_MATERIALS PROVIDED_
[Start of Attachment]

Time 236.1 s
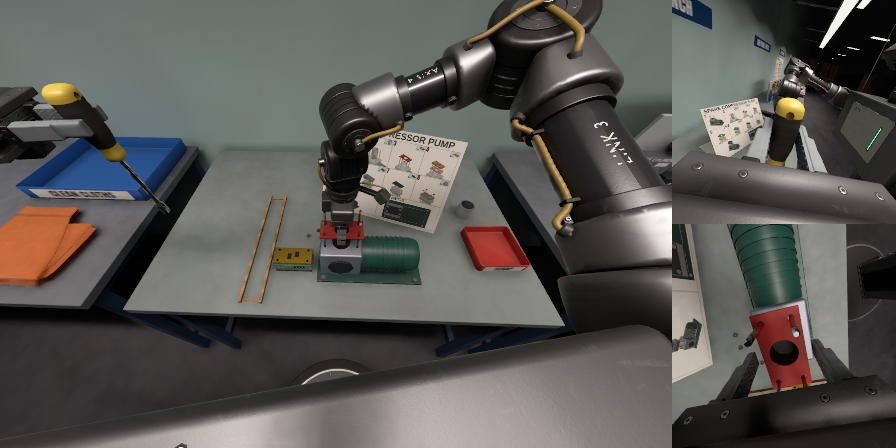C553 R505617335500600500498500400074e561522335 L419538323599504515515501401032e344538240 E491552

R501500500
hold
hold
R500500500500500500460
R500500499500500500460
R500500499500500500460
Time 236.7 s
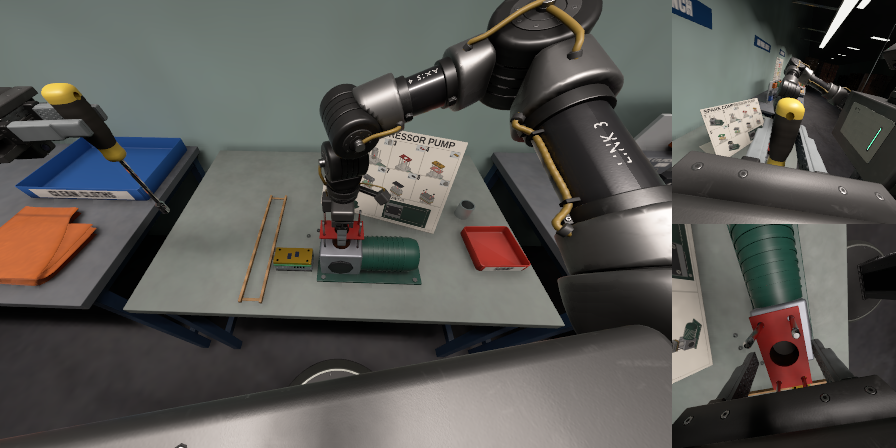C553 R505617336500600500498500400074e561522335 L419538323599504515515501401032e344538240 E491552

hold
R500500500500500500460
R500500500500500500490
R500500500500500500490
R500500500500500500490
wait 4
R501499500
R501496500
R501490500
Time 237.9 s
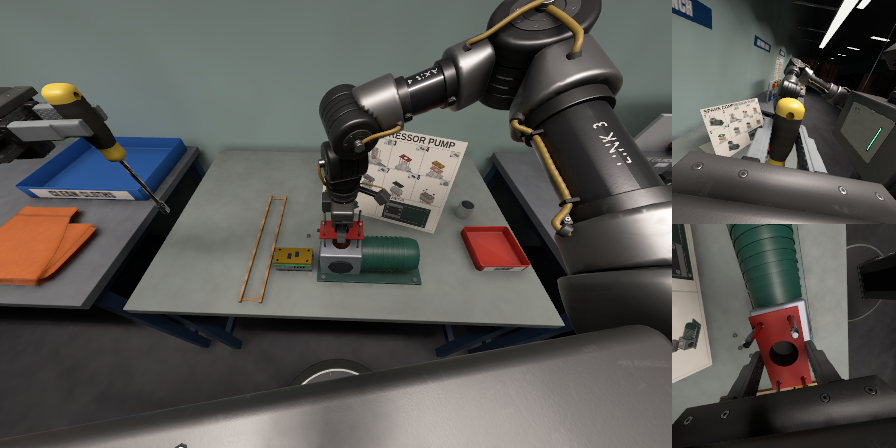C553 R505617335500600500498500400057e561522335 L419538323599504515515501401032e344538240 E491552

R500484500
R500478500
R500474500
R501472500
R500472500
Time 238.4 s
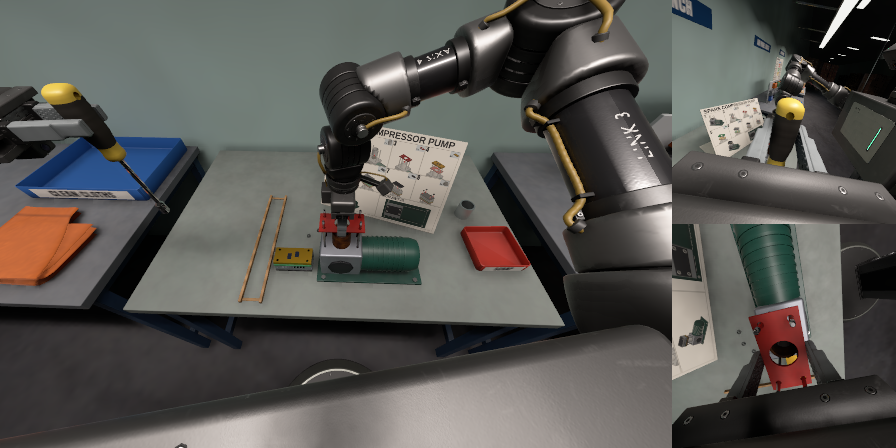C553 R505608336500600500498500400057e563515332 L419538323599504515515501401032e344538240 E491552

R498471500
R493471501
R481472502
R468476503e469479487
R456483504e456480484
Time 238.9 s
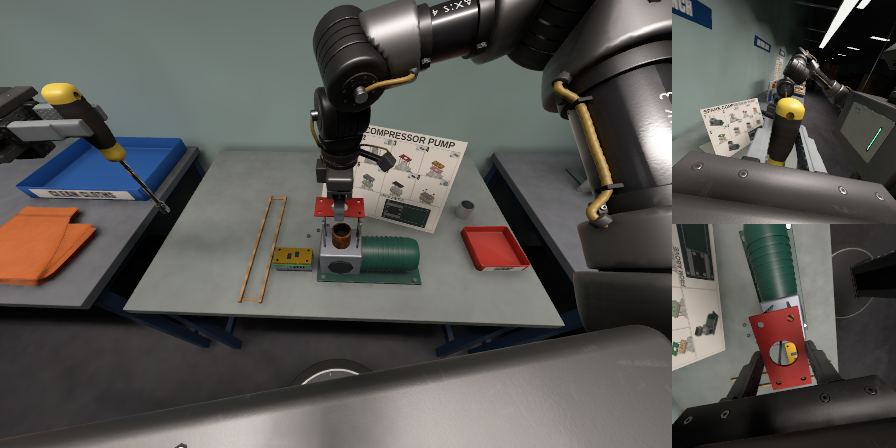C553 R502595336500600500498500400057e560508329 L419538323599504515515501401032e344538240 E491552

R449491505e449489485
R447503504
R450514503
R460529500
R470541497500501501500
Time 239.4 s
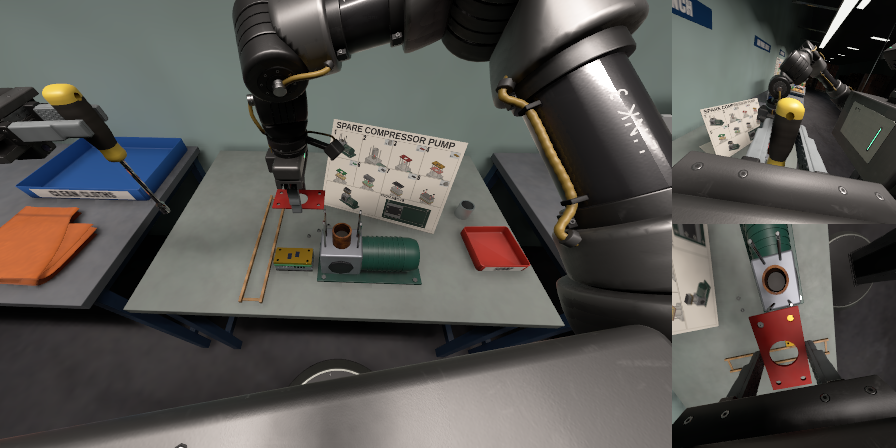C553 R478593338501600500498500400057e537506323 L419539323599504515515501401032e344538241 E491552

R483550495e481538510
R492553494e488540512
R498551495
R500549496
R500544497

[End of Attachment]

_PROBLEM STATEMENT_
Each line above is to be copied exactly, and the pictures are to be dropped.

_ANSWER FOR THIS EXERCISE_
Time 236.1 s
C553 R505617335500600500498500400074e561522335 L419538323599504515515501401032e344538240 E491552

R501500500
hold
hold
R500500500500500500460
R500500499500500500460
R500500499500500500460
Time 236.7 s
C553 R505617336500600500498500400074e561522335 L419538323599504515515501401032e344538240 E491552

hold
R500500500500500500460
R500500500500500500490
R500500500500500500490
R500500500500500500490
wait 4
R501499500
R501496500
R501490500
Time 237.9 s
C553 R505617335500600500498500400057e561522335 L419538323599504515515501401032e344538240 E491552

R500484500
R500478500
R500474500
R501472500
R500472500
Time 238.4 s
C553 R505608336500600500498500400057e563515332 L419538323599504515515501401032e344538240 E491552

R498471500
R493471501
R481472502
R468476503e469479487
R456483504e456480484
Time 238.9 s
C553 R502595336500600500498500400057e560508329 L419538323599504515515501401032e344538240 E491552

R449491505e449489485
R447503504
R450514503
R460529500
R470541497500501501500
Time 239.4 s
C553 R478593338501600500498500400057e537506323 L419539323599504515515501401032e344538241 E491552

R483550495e481538510
R492553494e488540512
R498551495
R500549496
R500544497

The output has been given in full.